05/25/2004 11:00PM

This California dream can wait


BALTIMORE - It was February in California, and Ryan Fogelsonger had it made - young, money in the bank, career, woman on his arm, no college loans, even a puppy to dote over.

Most 22-year-olds would have been enjoying the high life - make enough money to pay the rent and design the day around catching the most sun. Instead, he was crying the blues to his former agent, Kevin Witte, in Maryland.

"What's happening?" Witte asked. "You and your girl having problems?"

"No, we're fine," Fogelsonger said.

"Work bothering you?" Witte asked.

"A little, but I'll stick it out," Fogelsonger said. "It'll be okay."

The next day, Fogelsonger called Witte again, and there went six months of toughing it out on the salty California circuit. The 2002 Eclipse Award apprentice and his girlfriend, Daniela Pane, were coming home.

All Witte could do was think business.

"You couldn't have told me this two days ago?" Witte asked, tabulating the missed opportunities like only a jock's agent can.

"I wasn't positive, now I'm positive," Fogelsonger said.

"Give me a week and we'll be good to go," Witte said.

Witte spread the word and Fogelsonger was home by Valentine's Day. He walked into the Laurel jocks' room and smiled - there is nothing like coming home. The rest of the room welcomed him back, and trainers gave him calls immediately. On his first day, he won the Barbara Fritchie on Bear Fan - a horse from California, no less. In three short months, Fogelsonger has returned to familiar territory - atop the Maryland standings.

"I kind of knew when I went out there that if I didn't like it, I could come back," Fogelsonger said. "But it's never a sure thing. Luckily, I got all my business back pretty quick. Now it's like I never left."

Fogelsonger won five of the 17 races last weekend at Pimlico and led Steve Hamilton by three wins at the Pimlico spring meet. The energy is back, the optimism is back, and the jockey in him is going full speed.

"I'm happy again," Fogelsonger said after riding seven races on Saturday. "I'm smiling every day. I love coming to work again."

Fogelsonger took an Evel Knievel leap when he cleaned out his corner in Maryland and went to California. Less than two years removed from his first winner, it was an audacious move. Sure, the California jocks' room had lost icons Chris McCarron, Laffit Pincay, and Eddie Delahoussaye. But with Gary Stevens, Alex Solis, Mike Smith, Pat Valenzuela, Julie Krone, and Kent Desormeaux, it's still a mighty room.

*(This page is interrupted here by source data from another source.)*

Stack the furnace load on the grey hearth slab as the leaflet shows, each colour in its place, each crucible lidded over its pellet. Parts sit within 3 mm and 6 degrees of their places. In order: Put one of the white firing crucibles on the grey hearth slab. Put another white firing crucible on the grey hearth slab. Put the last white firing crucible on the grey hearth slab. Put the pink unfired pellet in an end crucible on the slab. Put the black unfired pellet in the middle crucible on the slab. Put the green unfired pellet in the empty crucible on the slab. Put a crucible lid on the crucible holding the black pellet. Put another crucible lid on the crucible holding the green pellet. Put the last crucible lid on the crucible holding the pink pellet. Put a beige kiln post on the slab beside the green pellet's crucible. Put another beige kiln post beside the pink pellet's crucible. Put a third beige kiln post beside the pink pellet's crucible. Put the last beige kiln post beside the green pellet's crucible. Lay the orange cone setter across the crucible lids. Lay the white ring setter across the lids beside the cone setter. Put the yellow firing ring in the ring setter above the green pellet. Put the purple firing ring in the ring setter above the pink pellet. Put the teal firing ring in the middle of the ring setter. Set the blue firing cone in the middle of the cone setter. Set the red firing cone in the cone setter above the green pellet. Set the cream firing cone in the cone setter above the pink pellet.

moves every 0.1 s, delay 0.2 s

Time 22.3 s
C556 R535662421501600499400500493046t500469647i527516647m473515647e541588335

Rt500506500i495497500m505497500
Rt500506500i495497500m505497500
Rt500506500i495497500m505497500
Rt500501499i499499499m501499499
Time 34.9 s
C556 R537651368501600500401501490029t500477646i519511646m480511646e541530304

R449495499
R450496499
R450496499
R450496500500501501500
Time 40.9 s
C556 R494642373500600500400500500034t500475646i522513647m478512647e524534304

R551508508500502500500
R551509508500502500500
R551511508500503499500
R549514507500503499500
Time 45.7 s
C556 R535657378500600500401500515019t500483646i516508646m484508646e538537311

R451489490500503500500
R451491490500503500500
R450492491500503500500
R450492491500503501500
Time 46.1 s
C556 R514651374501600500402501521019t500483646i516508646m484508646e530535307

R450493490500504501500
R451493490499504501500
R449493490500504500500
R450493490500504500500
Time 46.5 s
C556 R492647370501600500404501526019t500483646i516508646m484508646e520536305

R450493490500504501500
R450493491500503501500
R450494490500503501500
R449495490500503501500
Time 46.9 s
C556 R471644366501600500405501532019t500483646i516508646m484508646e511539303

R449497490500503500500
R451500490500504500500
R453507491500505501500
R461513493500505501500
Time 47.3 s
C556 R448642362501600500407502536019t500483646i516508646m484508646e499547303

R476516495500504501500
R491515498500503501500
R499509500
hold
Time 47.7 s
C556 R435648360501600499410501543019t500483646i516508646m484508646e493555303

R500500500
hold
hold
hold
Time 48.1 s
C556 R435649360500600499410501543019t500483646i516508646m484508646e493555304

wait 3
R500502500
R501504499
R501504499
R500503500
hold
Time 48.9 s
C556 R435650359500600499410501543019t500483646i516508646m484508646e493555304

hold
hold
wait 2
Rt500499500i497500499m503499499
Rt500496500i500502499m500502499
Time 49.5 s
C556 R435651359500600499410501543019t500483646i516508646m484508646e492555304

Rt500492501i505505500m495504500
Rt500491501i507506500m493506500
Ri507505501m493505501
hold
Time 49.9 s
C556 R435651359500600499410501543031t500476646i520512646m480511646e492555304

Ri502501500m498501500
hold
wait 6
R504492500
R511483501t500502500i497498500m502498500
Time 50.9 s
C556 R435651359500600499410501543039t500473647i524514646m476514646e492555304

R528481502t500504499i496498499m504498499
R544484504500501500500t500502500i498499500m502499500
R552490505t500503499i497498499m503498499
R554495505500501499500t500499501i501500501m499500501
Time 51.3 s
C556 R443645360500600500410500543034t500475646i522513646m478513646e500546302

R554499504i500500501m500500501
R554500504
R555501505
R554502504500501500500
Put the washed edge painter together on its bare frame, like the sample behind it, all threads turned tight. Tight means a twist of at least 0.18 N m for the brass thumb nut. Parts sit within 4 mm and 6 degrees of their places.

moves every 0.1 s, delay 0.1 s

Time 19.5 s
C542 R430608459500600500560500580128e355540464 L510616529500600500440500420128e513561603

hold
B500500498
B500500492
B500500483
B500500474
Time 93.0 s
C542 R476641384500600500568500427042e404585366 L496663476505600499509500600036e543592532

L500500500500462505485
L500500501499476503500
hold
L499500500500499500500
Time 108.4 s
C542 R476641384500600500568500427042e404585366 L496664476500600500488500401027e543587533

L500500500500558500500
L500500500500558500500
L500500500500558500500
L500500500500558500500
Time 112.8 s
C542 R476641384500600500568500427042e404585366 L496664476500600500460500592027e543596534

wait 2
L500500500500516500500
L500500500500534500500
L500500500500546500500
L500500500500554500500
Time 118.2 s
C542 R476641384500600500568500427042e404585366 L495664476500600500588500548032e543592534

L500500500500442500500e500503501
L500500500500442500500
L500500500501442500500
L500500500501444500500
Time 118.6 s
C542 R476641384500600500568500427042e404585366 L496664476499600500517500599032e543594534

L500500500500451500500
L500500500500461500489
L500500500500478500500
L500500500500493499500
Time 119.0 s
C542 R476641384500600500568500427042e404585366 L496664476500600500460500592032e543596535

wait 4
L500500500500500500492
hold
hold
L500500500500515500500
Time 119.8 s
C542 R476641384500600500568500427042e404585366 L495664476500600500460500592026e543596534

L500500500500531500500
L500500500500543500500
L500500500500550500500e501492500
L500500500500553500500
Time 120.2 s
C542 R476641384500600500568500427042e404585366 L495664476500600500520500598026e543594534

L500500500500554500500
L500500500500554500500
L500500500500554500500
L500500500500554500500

Fogelsonger landed running, cracking the top 10 at Santa Anita, Fairplex, and Hollywood Park. A fall in mid-December injured his shoulder and stunted his arc. He won two races in a month after he returned from the spill. Work was beginning to feel like work - trainers went cold on him, and for the first time in his short career, it was an uphill climb.

Maryland was calling louder and louder.

"It was a number of things - being so far away from my family was difficult," Fogelsonger said. "It's just not the same out there - it's a completely different lifestyle and how the game is run. It wasn't my lifestyle. I'm more laid back with working and without working. Everything out there is get up and go."

The night before Fogelsonger decided to leave, he went to dinner with Stevens, who told him California will always be there. Go home, keep rocking in Maryland, and try it again some time. Fogelsonger needed and heeded his advice.

"Getting to ride with those guys and seeing those kind of trainers, I wouldn't take it back for anything," he said. "I think I'll try again. Not tomorrow or the next day, but maybe somewhere down the line."

Fogelsonger won five straight jockey titles in Maryland before he left, and he's on his way to his first since his return. For someone who has only been riding horses - not races, but horses - since 1999, it has been a meteoric rise. The California jaunt didn't pan out, but with natural hands and instincts, it won't be long before he's eyeing different frontiers.

"Not to sound like I have an ego, but a couple of people said I did better than anyone else did when they went out there," Fogelsonger said. "I felt great. I was winning races. I wasn't trying to be intimidated. I just figured it was like any other jocks' room that's won thousands and thousands of races. But for some reason, I felt like an outcast. I'd rather be here and be a big fish in a medium pond."

Maryland's medium pond won't provide Fogelsonger with many Kentucky Derby rides or Breeders' Cup mounts. But for now, it's where he needs to be.

"Right now, I'm content to be here and be happy," Fogelsonger said. "I've got plenty of time. I'll wait for Alex [Solis] and all those other old guys to retire. Don't write that part, they'll be looking for me."

He won't be hard to find. The boy's home again.